Vernon Hill: Creating Fans, Not Customers

Written by Phil Hall
on March 05, 2013 No Comments
Categories : Person Of The Week

13410_vernon Vernon Hill: Creating Fans, Not Customers PERSON OF THE WEEK: Vernon Hill is no stranger to growing a financial services business. In the U.S., he was responsible for taking Cherry Hill, N.J.-based Commerce Bank from a single office into a significant regional player. In the U.K., he founded Metro Bank, one of the nation's major retail banks. Hill credits his business success to taking customer engagement to new heights, and his new book ‘Fans! Not Customers: How to Create Growth Companies in a No Growth World‘ (published by Profile Books) offers a distinctive view of how a successful business model should operate.

Q: The U.S. financial services industry – with the exception of community banks and credit unions – is widely perceived as offering poor customer service. Why has this industry traditionally had so many problems in dealing with its customers?

Hill: Great service is a result of a differentiated value-added model delivered with fanatical execution through a radical supportive culture. Few financial institutions are willing to put service at the core of their model.

Q: As a follow-up question, is it possible for larger financial services companies to emulate the level of personal service that smaller community banks and credit unions enjoy with their customers?

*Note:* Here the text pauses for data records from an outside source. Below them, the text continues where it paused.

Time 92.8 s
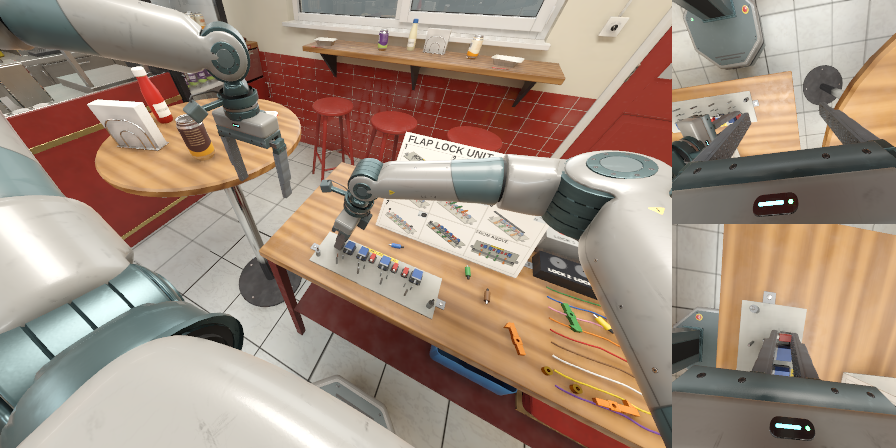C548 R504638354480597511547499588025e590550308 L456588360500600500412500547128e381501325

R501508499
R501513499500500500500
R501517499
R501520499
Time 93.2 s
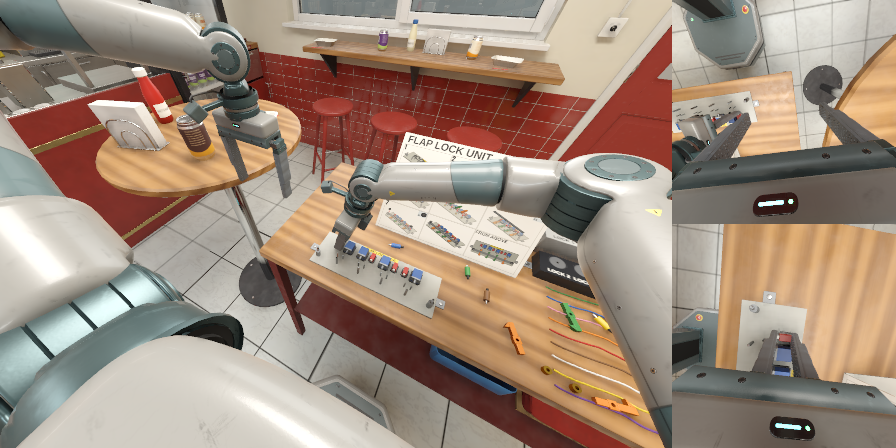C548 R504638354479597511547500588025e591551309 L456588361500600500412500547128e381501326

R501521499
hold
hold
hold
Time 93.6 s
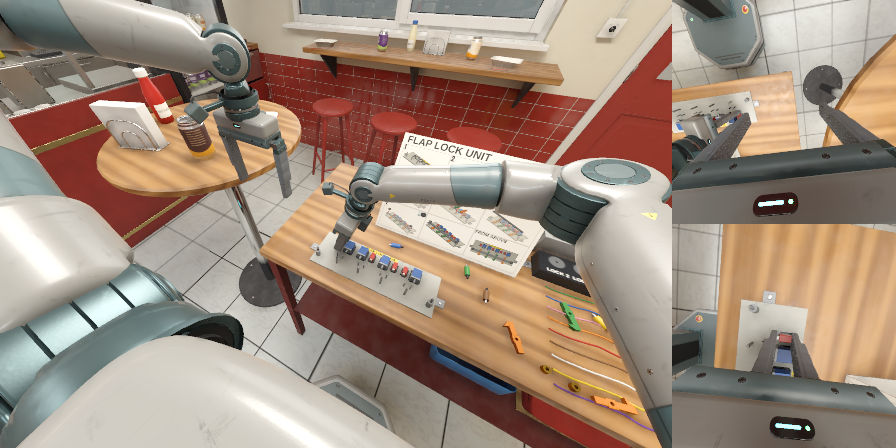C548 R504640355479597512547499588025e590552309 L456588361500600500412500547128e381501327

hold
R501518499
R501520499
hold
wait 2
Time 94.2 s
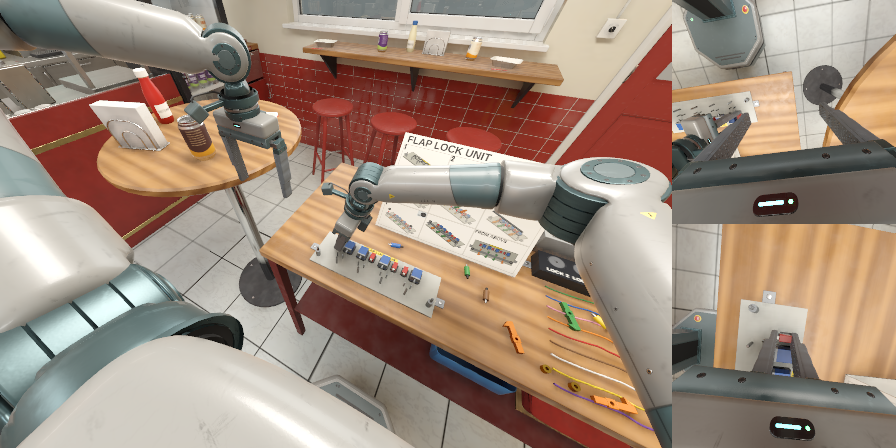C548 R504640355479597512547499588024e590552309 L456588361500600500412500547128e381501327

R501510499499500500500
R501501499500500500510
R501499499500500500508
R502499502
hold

Hill: It is almost impossible to build a service model from an existing broken business.


Q: You've worked in the U.S. and U.K. financial services industries. How do these industries differ in regard to customer service?

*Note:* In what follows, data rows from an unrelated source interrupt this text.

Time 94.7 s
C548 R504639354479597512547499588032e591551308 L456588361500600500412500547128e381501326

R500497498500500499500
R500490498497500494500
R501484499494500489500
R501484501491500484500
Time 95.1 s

Hill: The service component is notably absent from the financial services industry on both sides of the Atlantic.

In the U.K., banking has become totally product and sales focused, with little regard for the customer experience. The American community bank model does have the ability and sometimes delivers a unique customer experience.

From my experience with Commerce Bank between 1973 and 2007, the bank grew from one office to 500, from nine team members to 156,000 and from a market value of $1.5 million to $8.5 billion. It can be done on both sides of the Atlantic with a differentiated model.

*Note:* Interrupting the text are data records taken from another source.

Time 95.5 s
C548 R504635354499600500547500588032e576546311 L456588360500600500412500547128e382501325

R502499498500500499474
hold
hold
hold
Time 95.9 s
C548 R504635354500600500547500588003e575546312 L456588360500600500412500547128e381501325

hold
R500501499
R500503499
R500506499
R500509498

Q: In addressing alleged issues that face mortgage servicers, the concept of a ‘single point of contact’ is now mandated. In your opinion, does a single point of contact automatically lead to improved customer service?

Hill: Single client view and contact is the key to delivery excellence. Customers want one banker, one mortgage broker, and to have their problem solved.


Q: In your book, you encourage employees to treat their place of work as if they own it. But is this possible if their managers treat the employees poorly?

Hill: Empowered team members build a culture and create, as my book title suggests, fans and not customers. Managers who do not embrace and deliver the ‘brand experience’ need to be reformed or replaced. Our mantra to our team members is: Buy In or Opt Out.